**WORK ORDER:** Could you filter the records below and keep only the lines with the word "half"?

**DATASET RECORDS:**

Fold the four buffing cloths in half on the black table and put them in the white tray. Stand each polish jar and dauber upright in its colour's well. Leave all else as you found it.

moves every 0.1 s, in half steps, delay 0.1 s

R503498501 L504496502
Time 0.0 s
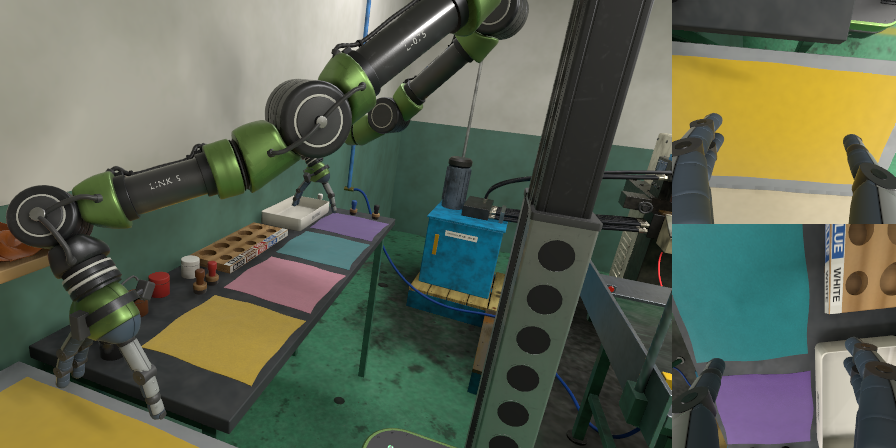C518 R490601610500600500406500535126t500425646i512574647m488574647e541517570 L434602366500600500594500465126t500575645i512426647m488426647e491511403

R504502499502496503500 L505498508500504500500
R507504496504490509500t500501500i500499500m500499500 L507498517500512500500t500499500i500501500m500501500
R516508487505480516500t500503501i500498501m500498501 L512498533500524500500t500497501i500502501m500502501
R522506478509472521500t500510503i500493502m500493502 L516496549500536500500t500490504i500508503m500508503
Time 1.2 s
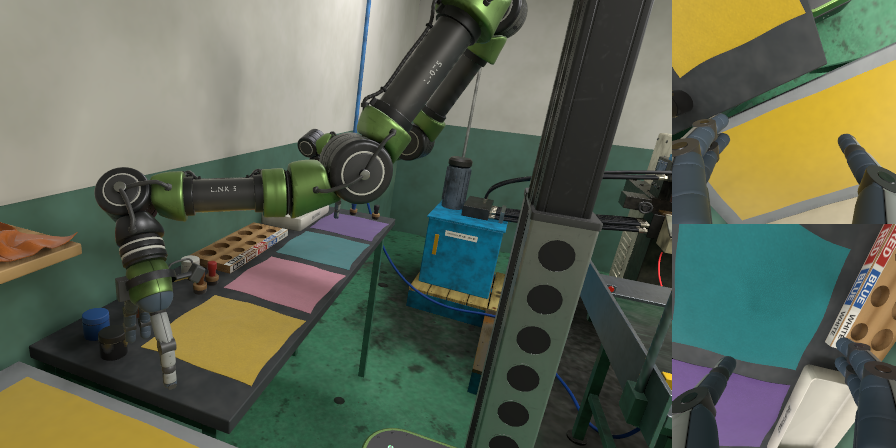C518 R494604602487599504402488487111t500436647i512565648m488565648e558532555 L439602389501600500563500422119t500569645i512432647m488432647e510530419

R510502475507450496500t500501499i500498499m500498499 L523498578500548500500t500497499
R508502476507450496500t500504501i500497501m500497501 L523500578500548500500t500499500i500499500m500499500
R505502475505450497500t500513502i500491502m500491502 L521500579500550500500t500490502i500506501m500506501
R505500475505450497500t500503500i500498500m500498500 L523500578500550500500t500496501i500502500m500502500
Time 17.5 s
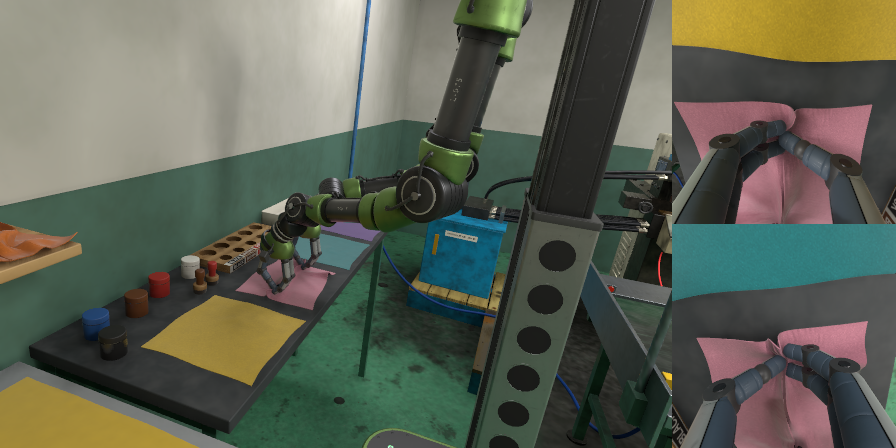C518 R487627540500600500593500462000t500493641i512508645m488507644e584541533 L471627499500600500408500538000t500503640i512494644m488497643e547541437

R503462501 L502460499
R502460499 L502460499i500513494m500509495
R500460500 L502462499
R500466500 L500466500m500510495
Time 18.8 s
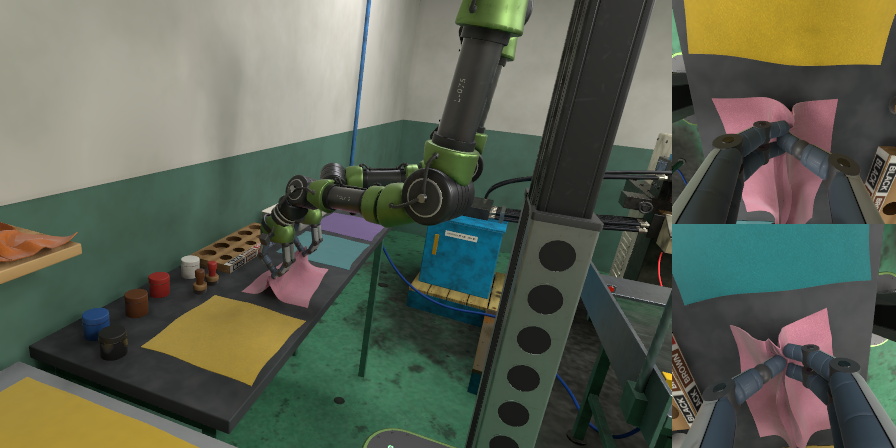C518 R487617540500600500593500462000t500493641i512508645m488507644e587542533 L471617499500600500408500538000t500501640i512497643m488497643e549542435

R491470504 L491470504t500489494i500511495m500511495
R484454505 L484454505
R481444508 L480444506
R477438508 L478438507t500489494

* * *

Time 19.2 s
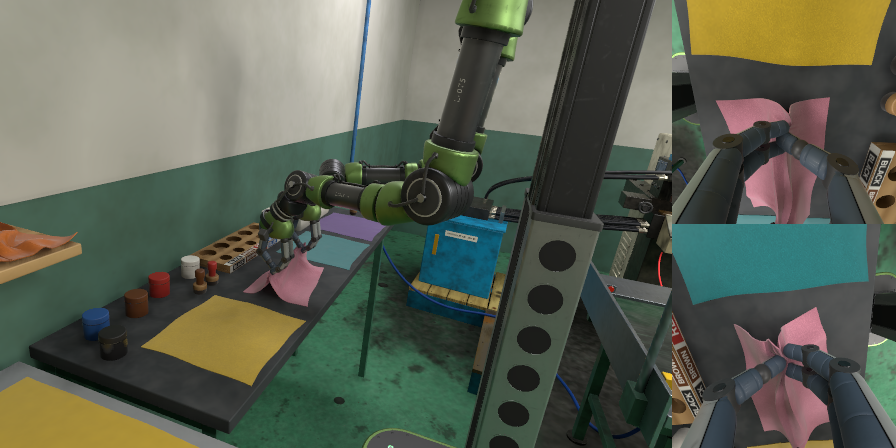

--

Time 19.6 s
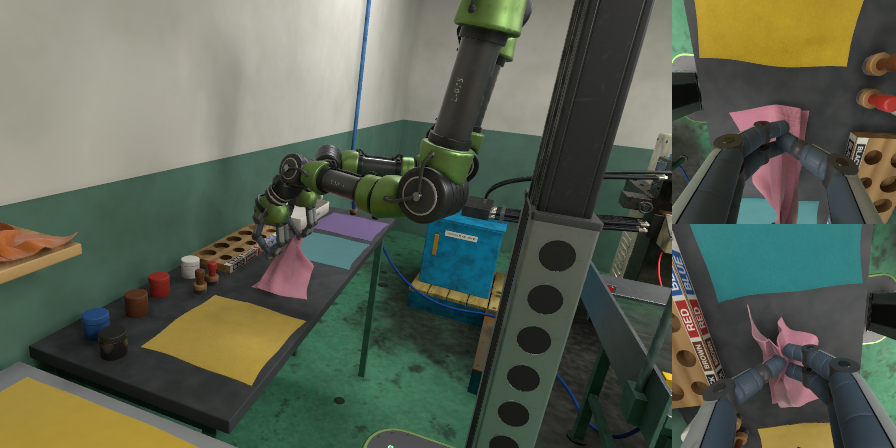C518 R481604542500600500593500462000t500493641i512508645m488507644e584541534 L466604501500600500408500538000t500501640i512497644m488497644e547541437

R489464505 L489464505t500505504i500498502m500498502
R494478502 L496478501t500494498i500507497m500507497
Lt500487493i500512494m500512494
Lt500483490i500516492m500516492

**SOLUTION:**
Fold the four buffing cloths in half on the black table and put them in the white tray. Stand each polish jar and dauber upright in its colour's well. Leave all else as you found it.
moves every 0.1 s, in half steps, delay 0.1 s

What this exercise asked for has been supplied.